Die SBB betont allerdings, dass das Zugpersonal grundsätzlich korrekt und nach den gesetzlichen Vorgaben gehandelt habe. «Der Missbrauch eines Fahrausweises wird härter bestraft als einfaches Schwarzfahren.»

Weshalb im konkreten Fall der Anruf beim Kundendienst auch keine Lösung brachte, dem wolle man auf den Grund gehen.

Anruf von der Polizei

Ganz so schnell gegessen war die Sache für die Familie dann aber nicht: Trotz der Zusicherung der SBB, dass der Strafantrag zurückgezogen worden sei, habe sich die Polizei gemeldet, erzählt die Mutter. Sie und ihr Sohn hätten eine Aussage machen müssen.
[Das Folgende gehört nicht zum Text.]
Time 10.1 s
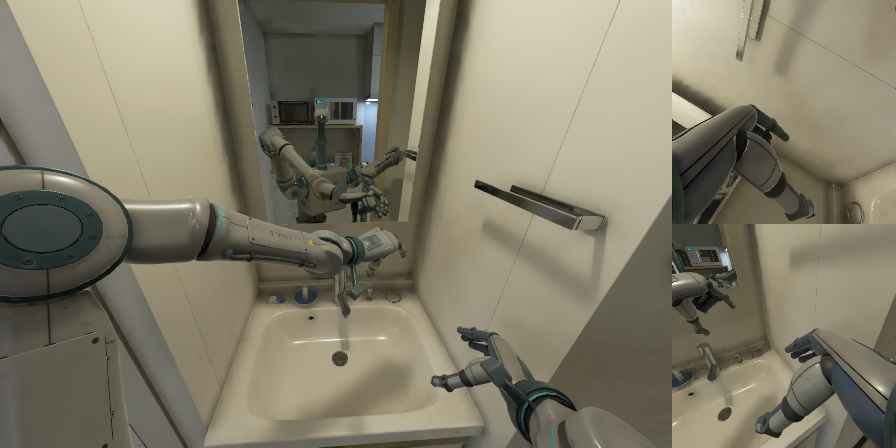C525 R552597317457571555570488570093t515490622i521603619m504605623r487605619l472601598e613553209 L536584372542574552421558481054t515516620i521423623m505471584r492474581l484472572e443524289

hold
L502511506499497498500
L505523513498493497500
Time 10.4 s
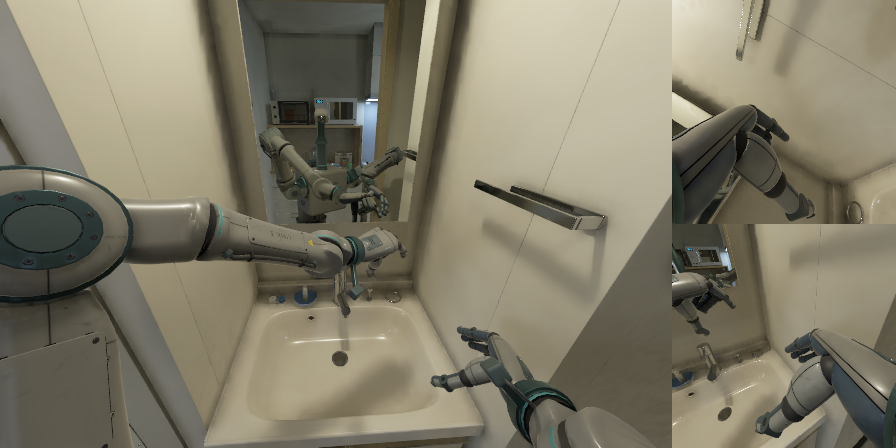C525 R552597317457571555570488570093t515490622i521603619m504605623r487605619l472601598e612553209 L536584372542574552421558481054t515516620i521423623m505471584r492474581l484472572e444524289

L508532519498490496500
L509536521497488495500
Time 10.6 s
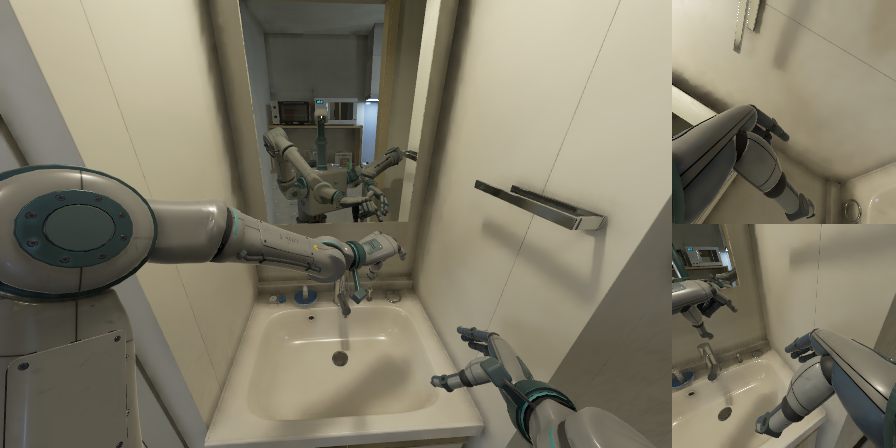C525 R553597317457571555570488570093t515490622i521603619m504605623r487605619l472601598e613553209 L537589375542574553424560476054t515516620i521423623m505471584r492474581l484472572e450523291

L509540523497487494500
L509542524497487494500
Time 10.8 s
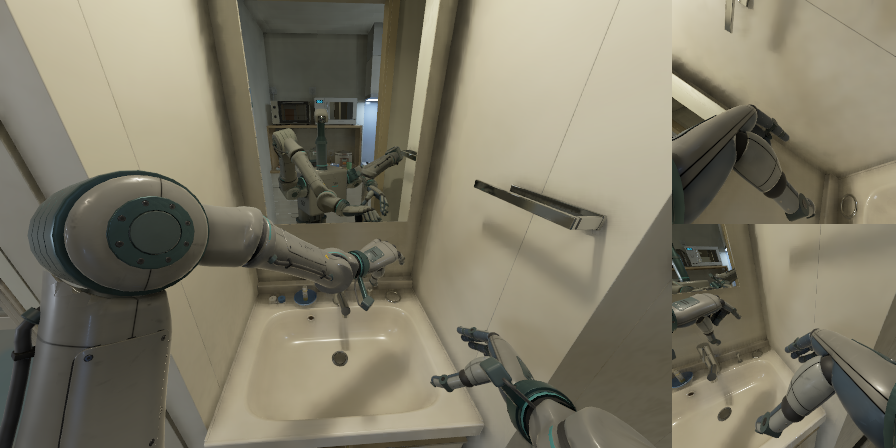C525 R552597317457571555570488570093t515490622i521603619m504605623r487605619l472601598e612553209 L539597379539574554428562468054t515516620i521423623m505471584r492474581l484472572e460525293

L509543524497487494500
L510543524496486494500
Die SBB bestätigt: Man habe von der zuständigen Kantonspolizei die Rückmeldung erhalten, dass es eine sogenannte Desinteresse-Erklärung brauche. Eine solche sei unterdessen noch abgegeben worden. Die betroffene Familie sollte nun also endgültig Ruhe haben. Hintergrund ist, dass die SBB in solchen Fällen einen Strafantrag auf Fälschung von Ausweisen stellt. Dabei handelt es sich um ein Offizialdelikt, das die Behörden von Amtes wegen verfolgen müssen.
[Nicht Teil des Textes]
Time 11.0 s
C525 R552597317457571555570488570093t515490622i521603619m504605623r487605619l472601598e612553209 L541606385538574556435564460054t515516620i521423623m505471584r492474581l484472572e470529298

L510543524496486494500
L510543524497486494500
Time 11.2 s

Missbrauch vs. Schwarzfahren

Box aufklappen Box zuklappen

Gemäss der Verordnung über die Personenbeförderung sind Fahrausweise, die auf einen Namen lauten, nicht übertragbar. Wer also mit einem auf einen anderen Namen lautenden Fahrausweis unterwegs ist, benützt diesen grundsätzlich missbräuchlich. Und das hat weitaus schwerwiegendere Konsequenzen als Schwarzfahren.
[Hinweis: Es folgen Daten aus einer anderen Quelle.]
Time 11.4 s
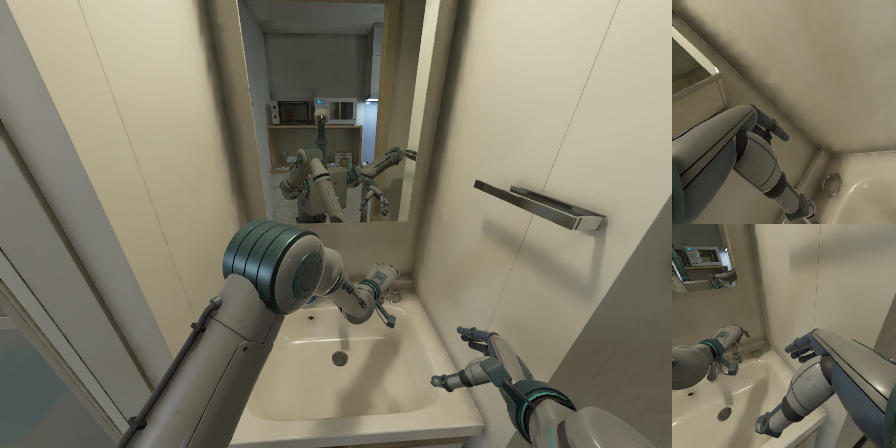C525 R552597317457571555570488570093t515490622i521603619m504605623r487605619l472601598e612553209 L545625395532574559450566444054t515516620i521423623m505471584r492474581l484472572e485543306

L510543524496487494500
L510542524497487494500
  • Kein gültiges Billett (Schwarzfahren):
    90 Franken (beim ersten Mal)

Zusätzliche Zuschläge:

  • Billett lautet auf anderen Namen (Missbrauch):
    100 Franken
  • Fahrausweis gefälscht:
    200 Franken
  • Strafantrag:
    50 Franken

Wer also ohne gültigen Fahrausweis unterwegs ist (Schwarzfahren), bezahlt beim ersten Mal einen Zuschlag von 90 Franken. Handelt es sich um einen Missbrauch, kommt ein Zuschlag von 100 Franken hinzu und bei einem gefälschten Ausweis 200 Franken. Stellt die SBB dann auch noch einen Strafantrag, kostet das noch einmal 50 Franken.